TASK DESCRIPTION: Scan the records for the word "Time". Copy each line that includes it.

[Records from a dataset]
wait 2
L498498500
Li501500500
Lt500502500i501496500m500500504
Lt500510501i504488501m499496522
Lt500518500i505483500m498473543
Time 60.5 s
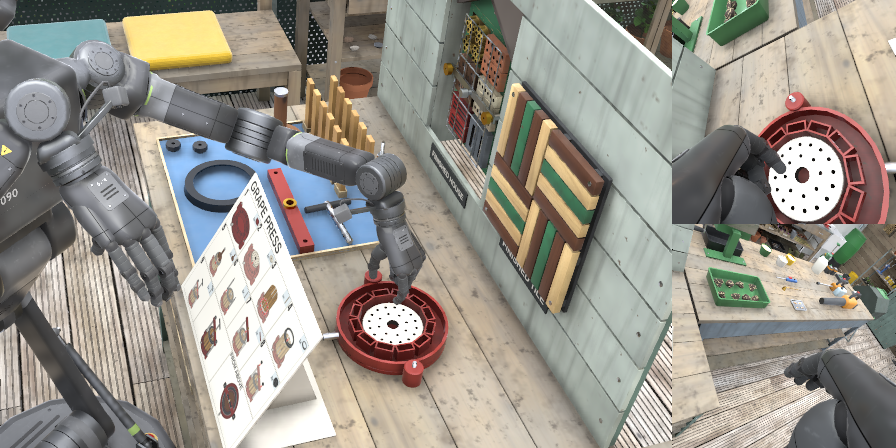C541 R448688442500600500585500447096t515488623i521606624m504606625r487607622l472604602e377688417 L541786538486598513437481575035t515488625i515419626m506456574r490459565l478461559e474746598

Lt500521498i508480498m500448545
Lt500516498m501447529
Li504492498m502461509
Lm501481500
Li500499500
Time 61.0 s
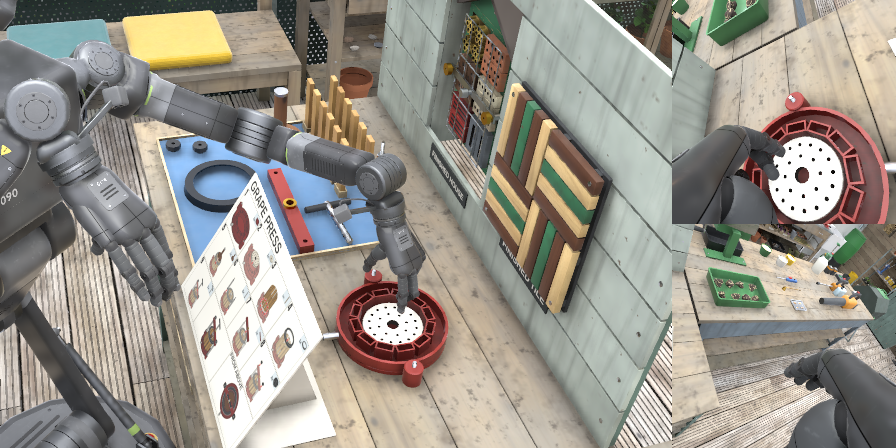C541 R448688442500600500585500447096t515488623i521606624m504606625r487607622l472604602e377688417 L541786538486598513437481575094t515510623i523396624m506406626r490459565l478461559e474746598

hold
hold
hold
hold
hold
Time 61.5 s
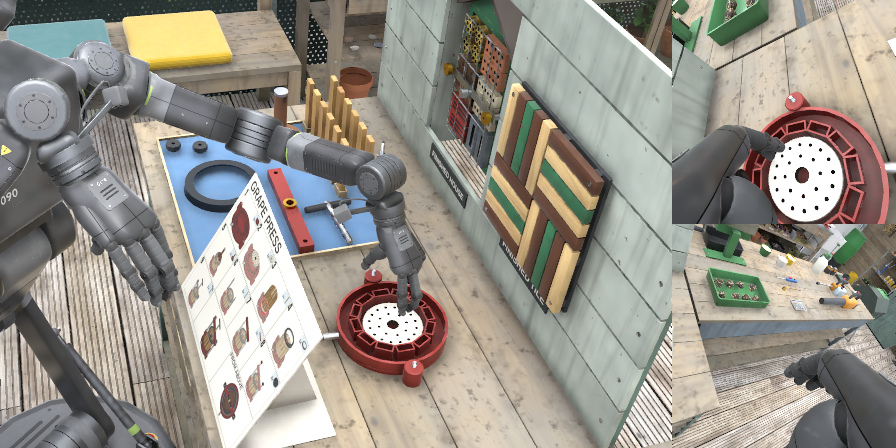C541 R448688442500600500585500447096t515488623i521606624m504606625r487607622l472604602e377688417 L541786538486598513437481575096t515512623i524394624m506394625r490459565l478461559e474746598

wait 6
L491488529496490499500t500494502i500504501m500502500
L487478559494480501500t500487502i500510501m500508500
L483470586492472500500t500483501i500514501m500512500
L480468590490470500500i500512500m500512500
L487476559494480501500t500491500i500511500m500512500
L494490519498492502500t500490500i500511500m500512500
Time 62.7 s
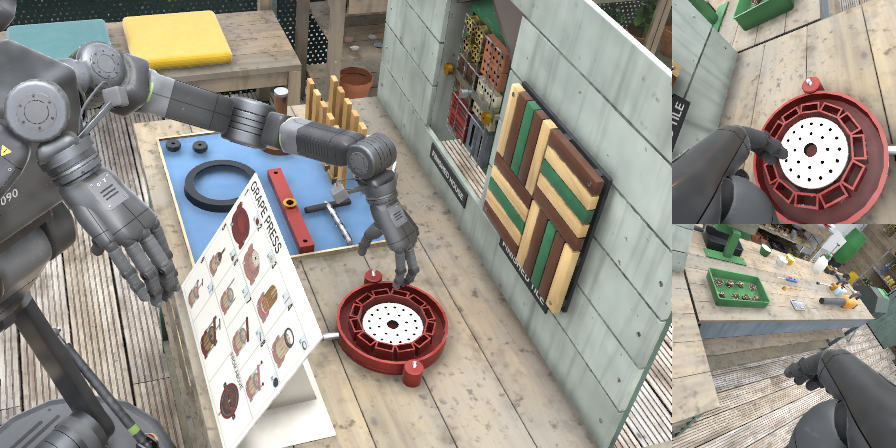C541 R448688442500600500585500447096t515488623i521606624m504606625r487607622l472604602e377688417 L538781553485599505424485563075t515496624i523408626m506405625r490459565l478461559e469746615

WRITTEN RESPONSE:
Time 60.5 s
Time 61.0 s
Time 61.5 s
Time 62.7 s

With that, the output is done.